Set in 1951 London, Woman in Black opens with actor (Antony Eden) attempting to coach a man (Robin Hereford as Arthur Kipps) through the reading of "a story that must be told". The actor has unbridled enthusiasm and is convinced he can make an Olivier out of the very reluctant Kipp. As the two start to rehearse, the wonder of Mallatratt's adaptation shines with the actors assuming the many characters of Kipp's story, time shifting between present and past seamlessly.

Robin Herford (Arthur Kipps) commissioned and directed Mallatratt's original adaptation and has directed and recast every production since, and he owns the role of the burdened and emotionally drained witness to a horrible past. His reluctance to 'perform' his story transforms into a multi-character tour de force. Antony Eden as The Actor is every bit Herford's equal, as the young Kipps, living through the gothic nightmare of 60 years earlier.

BWW Review: WOMAN IN BLACK at ACT Strand
Robin Herford and Antony Eden

The gothic trope of grieving mother avenging the death of a child is common and sets the stage for the scary plotlines excellently executed by Designer Michael Holt, Lighting Designer Anshumann Bhatia, and Sound Designer Sebastian Frost.
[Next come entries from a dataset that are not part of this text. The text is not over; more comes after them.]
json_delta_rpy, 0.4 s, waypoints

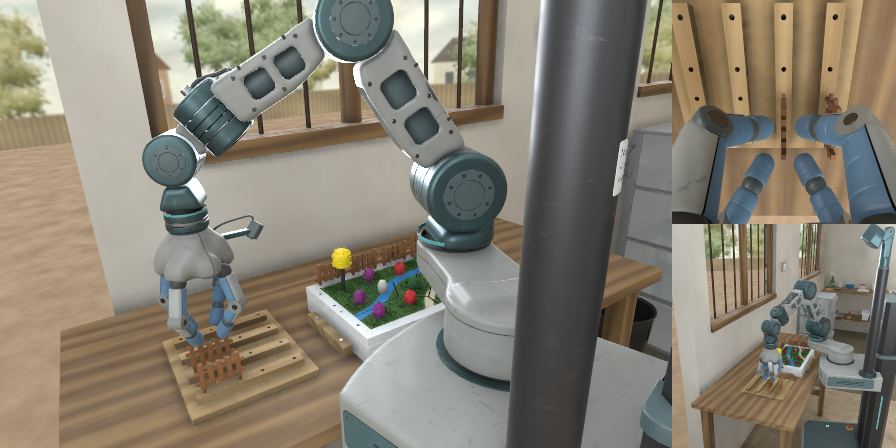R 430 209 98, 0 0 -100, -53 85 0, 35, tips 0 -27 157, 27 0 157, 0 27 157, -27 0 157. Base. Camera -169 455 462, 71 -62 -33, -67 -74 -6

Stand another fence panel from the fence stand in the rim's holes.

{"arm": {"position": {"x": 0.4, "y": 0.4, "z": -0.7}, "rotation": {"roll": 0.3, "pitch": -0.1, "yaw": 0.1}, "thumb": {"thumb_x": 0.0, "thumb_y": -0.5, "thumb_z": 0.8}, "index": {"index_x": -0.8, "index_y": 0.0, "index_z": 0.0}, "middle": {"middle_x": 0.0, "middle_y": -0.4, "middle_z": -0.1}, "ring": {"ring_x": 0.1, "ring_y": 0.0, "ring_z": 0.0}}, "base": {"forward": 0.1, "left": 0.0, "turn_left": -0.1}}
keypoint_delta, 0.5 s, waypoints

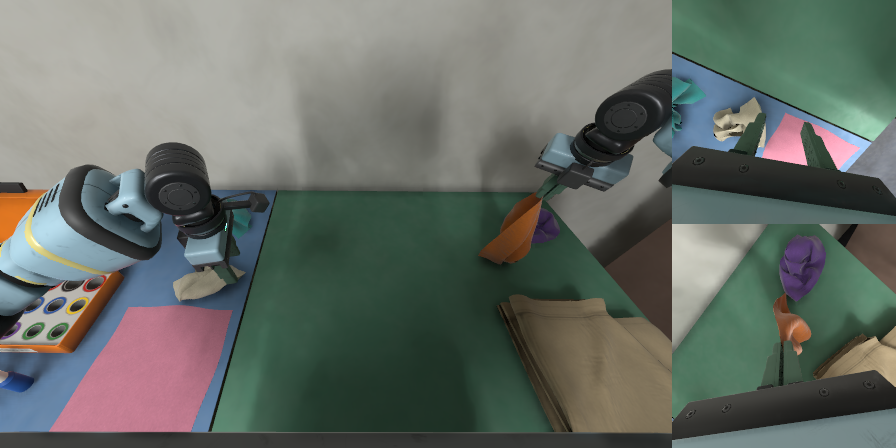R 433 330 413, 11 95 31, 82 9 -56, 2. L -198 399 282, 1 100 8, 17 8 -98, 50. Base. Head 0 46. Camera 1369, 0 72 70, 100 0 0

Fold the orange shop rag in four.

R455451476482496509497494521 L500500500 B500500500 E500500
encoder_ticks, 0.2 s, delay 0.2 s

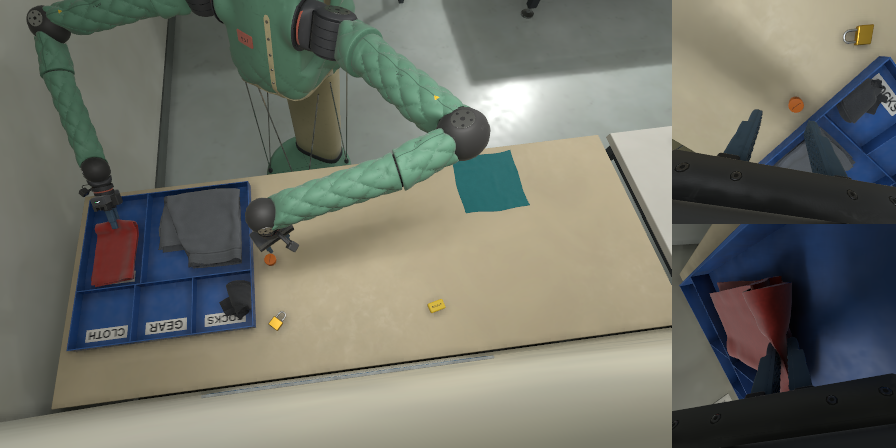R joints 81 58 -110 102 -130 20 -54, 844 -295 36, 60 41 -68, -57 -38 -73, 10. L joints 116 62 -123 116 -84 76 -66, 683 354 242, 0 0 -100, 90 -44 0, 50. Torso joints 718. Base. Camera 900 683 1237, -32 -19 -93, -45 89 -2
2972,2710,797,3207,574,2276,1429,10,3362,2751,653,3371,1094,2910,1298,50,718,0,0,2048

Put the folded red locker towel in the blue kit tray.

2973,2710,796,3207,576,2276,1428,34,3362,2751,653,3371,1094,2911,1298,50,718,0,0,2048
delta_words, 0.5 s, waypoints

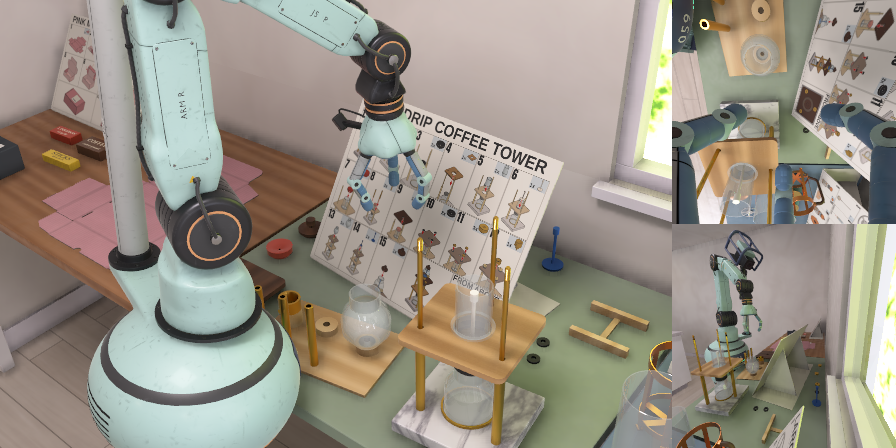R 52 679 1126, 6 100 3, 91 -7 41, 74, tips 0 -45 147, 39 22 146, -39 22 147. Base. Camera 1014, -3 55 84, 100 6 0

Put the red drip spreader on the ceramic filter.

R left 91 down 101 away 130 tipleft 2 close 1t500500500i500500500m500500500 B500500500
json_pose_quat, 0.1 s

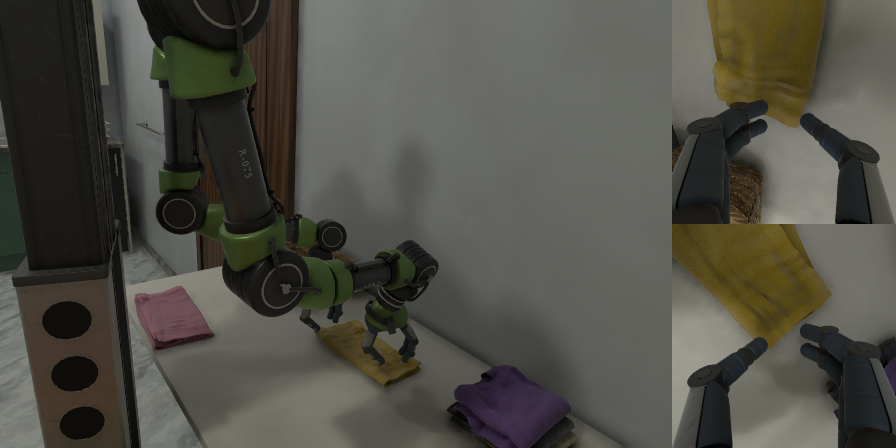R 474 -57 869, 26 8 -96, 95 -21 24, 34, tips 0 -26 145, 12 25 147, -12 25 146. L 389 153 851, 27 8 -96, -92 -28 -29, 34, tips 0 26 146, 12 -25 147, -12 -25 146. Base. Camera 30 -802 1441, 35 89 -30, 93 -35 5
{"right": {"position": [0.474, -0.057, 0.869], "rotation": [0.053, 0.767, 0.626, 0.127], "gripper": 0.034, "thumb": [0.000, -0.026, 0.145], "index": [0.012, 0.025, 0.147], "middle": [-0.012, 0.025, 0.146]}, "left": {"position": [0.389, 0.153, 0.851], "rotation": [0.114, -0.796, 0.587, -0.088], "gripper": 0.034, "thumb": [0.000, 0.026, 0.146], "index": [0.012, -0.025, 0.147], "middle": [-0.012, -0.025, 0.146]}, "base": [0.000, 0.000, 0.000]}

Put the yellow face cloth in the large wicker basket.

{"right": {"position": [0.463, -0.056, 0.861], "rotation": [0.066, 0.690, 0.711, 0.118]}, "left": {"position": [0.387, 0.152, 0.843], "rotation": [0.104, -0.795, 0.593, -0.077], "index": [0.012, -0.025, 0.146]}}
You really get the sense of the eerie, fog shrouded marshes that surround the inhospitable Eel Marsh House with its creaks and moans.

Audience may come for the scares, but the genius of Woman in Black is the opportunity to see two phenomenal British actors ply their craft speaking in the wondrous Queen's English. Mallatratt's structure of Arthur rehearsing with an actor makes for a perfect play within a play, one of my favorite theatre constructs. Woman in Black is a rare import that must be experienced when one gets the chance.